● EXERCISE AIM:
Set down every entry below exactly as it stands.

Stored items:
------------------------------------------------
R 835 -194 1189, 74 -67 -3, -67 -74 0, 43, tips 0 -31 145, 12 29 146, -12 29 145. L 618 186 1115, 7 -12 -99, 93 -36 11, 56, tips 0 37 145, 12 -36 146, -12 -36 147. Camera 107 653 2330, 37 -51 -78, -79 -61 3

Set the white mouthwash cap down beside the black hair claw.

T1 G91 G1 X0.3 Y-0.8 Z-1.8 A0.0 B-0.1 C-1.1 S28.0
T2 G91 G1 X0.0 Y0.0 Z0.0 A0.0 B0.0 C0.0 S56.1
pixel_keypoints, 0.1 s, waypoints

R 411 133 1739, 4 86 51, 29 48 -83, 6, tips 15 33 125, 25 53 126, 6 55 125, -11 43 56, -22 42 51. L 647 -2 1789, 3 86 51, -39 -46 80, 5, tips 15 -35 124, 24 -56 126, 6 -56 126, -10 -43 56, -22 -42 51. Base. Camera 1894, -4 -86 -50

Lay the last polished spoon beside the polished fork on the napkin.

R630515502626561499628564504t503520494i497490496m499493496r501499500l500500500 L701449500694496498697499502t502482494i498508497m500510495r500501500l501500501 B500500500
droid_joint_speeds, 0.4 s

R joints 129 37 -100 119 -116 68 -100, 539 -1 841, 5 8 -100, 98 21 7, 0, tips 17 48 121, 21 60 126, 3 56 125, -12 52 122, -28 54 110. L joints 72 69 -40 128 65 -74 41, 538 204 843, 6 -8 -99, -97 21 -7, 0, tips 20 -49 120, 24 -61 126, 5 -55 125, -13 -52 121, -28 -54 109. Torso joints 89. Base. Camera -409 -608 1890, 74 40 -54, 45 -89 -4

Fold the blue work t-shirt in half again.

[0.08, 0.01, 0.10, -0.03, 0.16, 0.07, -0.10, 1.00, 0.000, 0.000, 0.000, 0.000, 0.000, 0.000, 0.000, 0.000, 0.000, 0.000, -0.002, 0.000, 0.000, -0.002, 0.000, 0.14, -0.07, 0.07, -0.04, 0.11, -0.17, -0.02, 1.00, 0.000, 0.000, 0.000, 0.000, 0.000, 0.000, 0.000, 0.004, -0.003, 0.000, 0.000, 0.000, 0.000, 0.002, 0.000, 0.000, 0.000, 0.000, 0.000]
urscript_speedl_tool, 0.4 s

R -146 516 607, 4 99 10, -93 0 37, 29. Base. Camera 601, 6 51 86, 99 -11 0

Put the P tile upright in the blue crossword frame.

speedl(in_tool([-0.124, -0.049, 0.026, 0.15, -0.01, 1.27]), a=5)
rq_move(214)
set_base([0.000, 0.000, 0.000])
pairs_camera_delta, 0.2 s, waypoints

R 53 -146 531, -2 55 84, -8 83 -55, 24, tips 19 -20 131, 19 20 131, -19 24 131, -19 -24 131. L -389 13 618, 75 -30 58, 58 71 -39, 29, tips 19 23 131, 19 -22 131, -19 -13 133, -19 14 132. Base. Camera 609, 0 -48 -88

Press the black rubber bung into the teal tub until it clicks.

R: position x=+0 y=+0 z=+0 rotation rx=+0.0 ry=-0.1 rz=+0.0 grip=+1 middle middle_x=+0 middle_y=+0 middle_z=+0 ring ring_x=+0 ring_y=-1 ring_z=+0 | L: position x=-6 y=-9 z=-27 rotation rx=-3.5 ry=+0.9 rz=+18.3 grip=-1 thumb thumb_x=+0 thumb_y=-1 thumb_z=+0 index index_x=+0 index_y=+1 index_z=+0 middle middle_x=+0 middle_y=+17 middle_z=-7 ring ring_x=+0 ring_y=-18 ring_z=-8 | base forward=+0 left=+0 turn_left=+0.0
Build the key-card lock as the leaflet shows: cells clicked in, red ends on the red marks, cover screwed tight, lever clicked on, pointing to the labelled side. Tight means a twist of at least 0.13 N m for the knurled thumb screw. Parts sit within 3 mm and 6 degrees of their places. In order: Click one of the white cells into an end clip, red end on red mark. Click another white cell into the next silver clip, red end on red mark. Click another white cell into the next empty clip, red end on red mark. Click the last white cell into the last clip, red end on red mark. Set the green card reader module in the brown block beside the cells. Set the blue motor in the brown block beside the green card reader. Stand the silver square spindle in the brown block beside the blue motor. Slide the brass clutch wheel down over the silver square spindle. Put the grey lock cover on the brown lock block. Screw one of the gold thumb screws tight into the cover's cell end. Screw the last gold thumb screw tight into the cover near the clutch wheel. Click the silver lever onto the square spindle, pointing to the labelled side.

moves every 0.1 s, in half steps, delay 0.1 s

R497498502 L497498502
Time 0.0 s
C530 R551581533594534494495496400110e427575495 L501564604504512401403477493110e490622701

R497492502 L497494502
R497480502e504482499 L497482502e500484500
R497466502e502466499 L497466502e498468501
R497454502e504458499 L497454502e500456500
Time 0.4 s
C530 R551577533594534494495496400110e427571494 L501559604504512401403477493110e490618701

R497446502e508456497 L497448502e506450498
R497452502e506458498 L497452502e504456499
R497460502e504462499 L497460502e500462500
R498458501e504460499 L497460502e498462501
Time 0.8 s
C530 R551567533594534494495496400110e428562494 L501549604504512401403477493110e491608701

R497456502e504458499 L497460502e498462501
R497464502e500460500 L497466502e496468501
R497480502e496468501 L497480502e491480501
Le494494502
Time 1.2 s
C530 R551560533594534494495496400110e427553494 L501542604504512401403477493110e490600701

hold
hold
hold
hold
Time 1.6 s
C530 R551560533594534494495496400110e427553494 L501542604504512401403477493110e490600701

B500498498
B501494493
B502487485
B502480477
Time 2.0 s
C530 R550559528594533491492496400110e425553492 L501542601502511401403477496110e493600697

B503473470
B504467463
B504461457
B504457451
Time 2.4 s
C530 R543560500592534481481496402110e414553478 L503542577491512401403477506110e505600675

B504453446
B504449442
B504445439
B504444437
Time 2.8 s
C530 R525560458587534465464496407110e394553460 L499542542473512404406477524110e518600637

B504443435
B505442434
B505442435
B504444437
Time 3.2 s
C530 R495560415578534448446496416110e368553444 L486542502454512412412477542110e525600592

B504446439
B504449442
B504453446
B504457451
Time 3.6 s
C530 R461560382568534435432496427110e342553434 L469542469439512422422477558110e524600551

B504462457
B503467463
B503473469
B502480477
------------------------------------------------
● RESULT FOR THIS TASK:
R 835 -194 1189, 74 -67 -3, -67 -74 0, 43, tips 0 -31 145, 12 29 146, -12 29 145. L 618 186 1115, 7 -12 -99, 93 -36 11, 56, tips 0 37 145, 12 -36 146, -12 -36 147. Camera 107 653 2330, 37 -51 -78, -79 -61 3

Set the white mouthwash cap down beside the black hair claw.

T1 G91 G1 X0.3 Y-0.8 Z-1.8 A0.0 B-0.1 C-1.1 S28.0
T2 G91 G1 X0.0 Y0.0 Z0.0 A0.0 B0.0 C0.0 S56.1
pixel_keypoints, 0.1 s, waypoints

R 411 133 1739, 4 86 51, 29 48 -83, 6, tips 15 33 125, 25 53 126, 6 55 125, -11 43 56, -22 42 51. L 647 -2 1789, 3 86 51, -39 -46 80, 5, tips 15 -35 124, 24 -56 126, 6 -56 126, -10 -43 56, -22 -42 51. Base. Camera 1894, -4 -86 -50

Lay the last polished spoon beside the polished fork on the napkin.

R630515502626561499628564504t503520494i497490496m499493496r501499500l500500500 L701449500694496498697499502t502482494i498508497m500510495r500501500l501500501 B500500500
droid_joint_speeds, 0.4 s

R joints 129 37 -100 119 -116 68 -100, 539 -1 841, 5 8 -100, 98 21 7, 0, tips 17 48 121, 21 60 126, 3 56 125, -12 52 122, -28 54 110. L joints 72 69 -40 128 65 -74 41, 538 204 843, 6 -8 -99, -97 21 -7, 0, tips 20 -49 120, 24 -61 126, 5 -55 125, -13 -52 121, -28 -54 109. Torso joints 89. Base. Camera -409 -608 1890, 74 40 -54, 45 -89 -4

Fold the blue work t-shirt in half again.

[0.08, 0.01, 0.10, -0.03, 0.16, 0.07, -0.10, 1.00, 0.000, 0.000, 0.000, 0.000, 0.000, 0.000, 0.000, 0.000, 0.000, 0.000, -0.002, 0.000, 0.000, -0.002, 0.000, 0.14, -0.07, 0.07, -0.04, 0.11, -0.17, -0.02, 1.00, 0.000, 0.000, 0.000, 0.000, 0.000, 0.000, 0.000, 0.004, -0.003, 0.000, 0.000, 0.000, 0.000, 0.002, 0.000, 0.000, 0.000, 0.000, 0.000]
urscript_speedl_tool, 0.4 s

R -146 516 607, 4 99 10, -93 0 37, 29. Base. Camera 601, 6 51 86, 99 -11 0

Put the P tile upright in the blue crossword frame.

speedl(in_tool([-0.124, -0.049, 0.026, 0.15, -0.01, 1.27]), a=5)
rq_move(214)
set_base([0.000, 0.000, 0.000])
pairs_camera_delta, 0.2 s, waypoints

R 53 -146 531, -2 55 84, -8 83 -55, 24, tips 19 -20 131, 19 20 131, -19 24 131, -19 -24 131. L -389 13 618, 75 -30 58, 58 71 -39, 29, tips 19 23 131, 19 -22 131, -19 -13 133, -19 14 132. Base. Camera 609, 0 -48 -88

Press the black rubber bung into the teal tub until it clicks.

R: position x=+0 y=+0 z=+0 rotation rx=+0.0 ry=-0.1 rz=+0.0 grip=+1 middle middle_x=+0 middle_y=+0 middle_z=+0 ring ring_x=+0 ring_y=-1 ring_z=+0 | L: position x=-6 y=-9 z=-27 rotation rx=-3.5 ry=+0.9 rz=+18.3 grip=-1 thumb thumb_x=+0 thumb_y=-1 thumb_z=+0 index index_x=+0 index_y=+1 index_z=+0 middle middle_x=+0 middle_y=+17 middle_z=-7 ring ring_x=+0 ring_y=-18 ring_z=-8 | base forward=+0 left=+0 turn_left=+0.0
Build the key-card lock as the leaflet shows: cells clicked in, red ends on the red marks, cover screwed tight, lever clicked on, pointing to the labelled side. Tight means a twist of at least 0.13 N m for the knurled thumb screw. Parts sit within 3 mm and 6 degrees of their places. In order: Click one of the white cells into an end clip, red end on red mark. Click another white cell into the next silver clip, red end on red mark. Click another white cell into the next empty clip, red end on red mark. Click the last white cell into the last clip, red end on red mark. Set the green card reader module in the brown block beside the cells. Set the blue motor in the brown block beside the green card reader. Stand the silver square spindle in the brown block beside the blue motor. Slide the brass clutch wheel down over the silver square spindle. Put the grey lock cover on the brown lock block. Screw one of the gold thumb screws tight into the cover's cell end. Screw the last gold thumb screw tight into the cover near the clutch wheel. Click the silver lever onto the square spindle, pointing to the labelled side.

moves every 0.1 s, in half steps, delay 0.1 s

R497498502 L497498502
Time 0.0 s
C530 R551581533594534494495496400110e427575495 L501564604504512401403477493110e490622701

R497492502 L497494502
R497480502e504482499 L497482502e500484500
R497466502e502466499 L497466502e498468501
R497454502e504458499 L497454502e500456500
Time 0.4 s
C530 R551577533594534494495496400110e427571494 L501559604504512401403477493110e490618701

R497446502e508456497 L497448502e506450498
R497452502e506458498 L497452502e504456499
R497460502e504462499 L497460502e500462500
R498458501e504460499 L497460502e498462501
Time 0.8 s
C530 R551567533594534494495496400110e428562494 L501549604504512401403477493110e491608701

R497456502e504458499 L497460502e498462501
R497464502e500460500 L497466502e496468501
R497480502e496468501 L497480502e491480501
Le494494502
Time 1.2 s
C530 R551560533594534494495496400110e427553494 L501542604504512401403477493110e490600701

hold
hold
hold
hold
Time 1.6 s
C530 R551560533594534494495496400110e427553494 L501542604504512401403477493110e490600701

B500498498
B501494493
B502487485
B502480477
Time 2.0 s
C530 R550559528594533491492496400110e425553492 L501542601502511401403477496110e493600697

B503473470
B504467463
B504461457
B504457451
Time 2.4 s
C530 R543560500592534481481496402110e414553478 L503542577491512401403477506110e505600675

B504453446
B504449442
B504445439
B504444437
Time 2.8 s
C530 R525560458587534465464496407110e394553460 L499542542473512404406477524110e518600637

B504443435
B505442434
B505442435
B504444437
Time 3.2 s
C530 R495560415578534448446496416110e368553444 L486542502454512412412477542110e525600592

B504446439
B504449442
B504453446
B504457451
Time 3.6 s
C530 R461560382568534435432496427110e342553434 L469542469439512422422477558110e524600551

B504462457
B503467463
B503473469
B502480477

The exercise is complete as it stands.